Kubernetes — portal and automation features

Beyond downloading kubeconfig, Loopback exposes read and operational Kubernetes features through the project/workspace scope. These use server-side kubeconfig material and enforce RBAC before touching the cluster.


Version information

  • Current version — resolved Kubernetes version record for the workspace.
  • Available upgrades — versions that are active in the catalog and allowed by the version’s upgrade graph from your current semver.
  • Trigger upgrade — asynchronous job; returns accepted while coordinators upgrade control plane and workers.

Details: Lifecycle & upgrades.


Kubeconfig and OIDC

  • Admin kubeconfig — full super-admin file (sensitive permission).
  • OIDC kubeconfig — uses kubectl oidc-login with workspace-scoped client id and client secret; integrates with platform-configured OIDC issuer.

Details: Access & identity.


Kubernetes API proxy (read-oriented summaries)

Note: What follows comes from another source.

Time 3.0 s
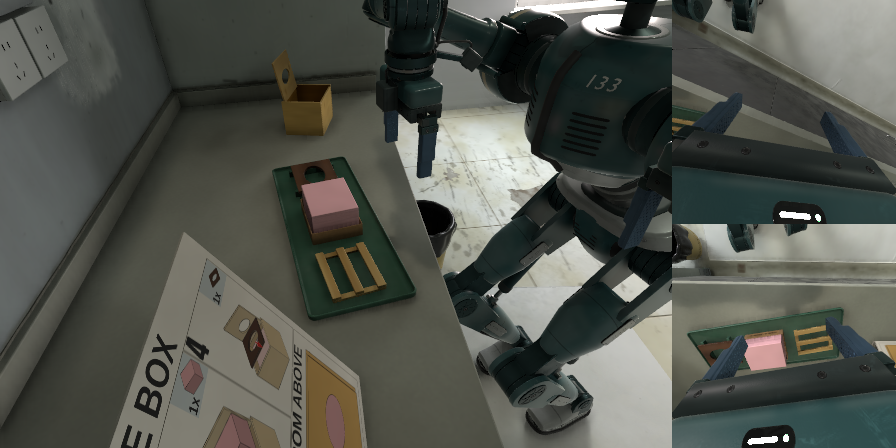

The following capabilities query the cluster API with workspace credentials and return summaries (useful for dashboards without giving every user a kubeconfig):

  • Cluster summary — high-level cluster health / capacity snapshot (implementation aggregates API lists).
  • Nodes — node list and status summary.
  • Ingress objects — ingress resources across namespaces (filtered/summarized).
  • LoadBalancer-type services — Kubernetes services of type LoadBalancer (distinct from Loopback LoadBalancer product objects).
  • Helm releases — detected Helm releases (where discoverable via API conventions).
  • Volumes — persistent volume claims / volume summary helpers.

Operational actions

  • Cordon / uncordon node — marks node unschedulable or restores scheduling (by host id linkage).
  • Drain node — evicts workloads subject to Kubernetes drain semantics.

These mutate cluster state — require appropriate workspace.kubernetes family permissions (often update/execute class).


Events and deployments listings

Separate routes expose:

  • Kubernetes events stream or list (for troubleshooting).
  • Kubernetes deployments visible to the portal — helps operators compare what Loopback thinks vs kubectl.

Secrets workflow

If enabled for your role, kubernetes.secrets permission unlocks portal interactions with Kubernetes Secret objects (create from form, rotate, etc.). Treat this as highly sensitive — equivalent to reading application credentials.


Integration with catalog apps

Kubernetes applications install into namespaces like loopback-<app>. Portal Kubernetes views show aggregated state but do not replace kubectl describe for deep debugging.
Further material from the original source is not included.